Kesungguhannya dalam dunia pendidikan dia wujudkan dengan mengalokasikan dana APBD Rp 63,3 miliar untuk merenovasi sebanyak 118 SMA, SMK, dan SLB di Maluku Utara, melalui Dinas Pendidikan. "Karena Kami percaya, di balik seragam sederhana dan langkah kecil menuju sekolah hari ini, sedang tumbuh pemimpin besar Maluku Utara masa depan," ucapnya.
Sherly juga menghapuskan biaya uang komite sekolah. Ia menggratiskan uang komite dan ijazah kepada SMA, SMK, dan SLB. Sebanyak 2.330 ijazah yang ditahan sekolah ia kembalikan kepada para siswa.
- Peningkatan Rumah Sakit-Jamkses Gratis
Gebrakan lainnya yang dibuat oleh Sherly adalah dengan melaksanakan proyek pembangunan dua rumah sakit, yakni di Bobong, Pulau Talibu dan Maba, Halmahera Utara. Tak menunggu lama, Sherly melakukan peletakan batu pertama pembangunan peningkatan kelas RSUD Bobong dan RSUD Maba dari tipe D ke tipe C.
- Penanganan Jembatan Putus-Reaktivasi Pelabuhan Sofifi
Sebagai kepala daerah, Sherly juga bergerak cepat merespons bencana yang memutuskan jembatan di Halmahera Utara dan Halmahera Barat, pada 24-25 April 2025 lalu. Pemprov Malut langsung mengalokasikan total Rp 7,3 miliar dari dana BTT untuk penanganan darurat renovasi jembatan.
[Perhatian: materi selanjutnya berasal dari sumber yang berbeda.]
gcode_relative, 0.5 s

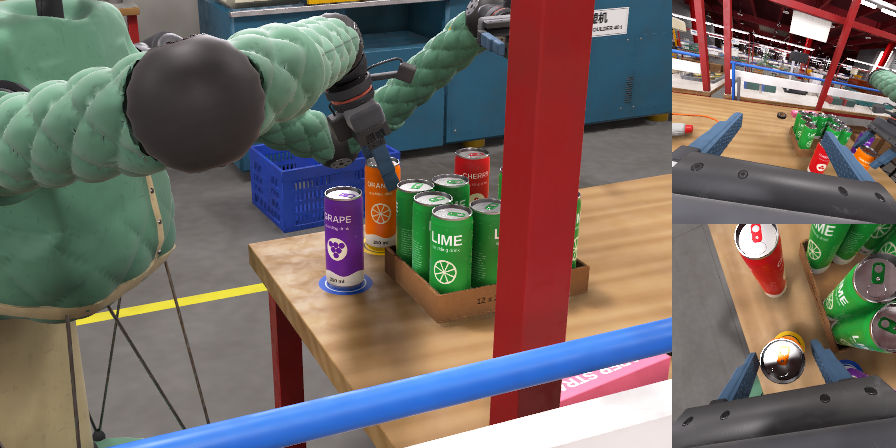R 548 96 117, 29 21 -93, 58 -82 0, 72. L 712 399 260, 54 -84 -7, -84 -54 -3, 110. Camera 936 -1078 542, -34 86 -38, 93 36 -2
- 10 Ha Lahan Sekolah Rakyat
Untuk mendukung program pemerintah, Pemprov Maluku juga mewujudkan pembangunan Sekolah Rakyat. Pemprov Maluku menyediakan 10 hektare lahan untuk Sekolah Rakyat.
Konsep Sekolah Rakyat yang merupakan program Kementerian Sekolah, di mana satu sekolah berisi 1.000 anak SD, SMP, dan SMA yang masing-masing 300 siswa. Sekolah Rakyat dengan konsep boarding house di mana anak-anak sekolah, tinggal, dan makan di sekolah tersebut.
- JKK bagi Nelayan hingga Buruh
Pemrov Malut juga memberikan jaminan kecelakaan kerja (JKK) bagi nelayan, buruh, hingga pedagang. Manfaat JKK ini adalah perawatan dan pengobatan tanpa batas biasa di fasilitas kesehatan rujukan BPJS Tenaga Kerja (TK).
Manfaat JKK ini memberikan perlindungan bagi nelayan dari mulai melaut sampai ia pulang bekerja. Tak hanya itu juga, Pemprov Malut juta memberikan beasiswa bagi 2 anak jika peserta meninggal dunia akibat kecelakaan kerja.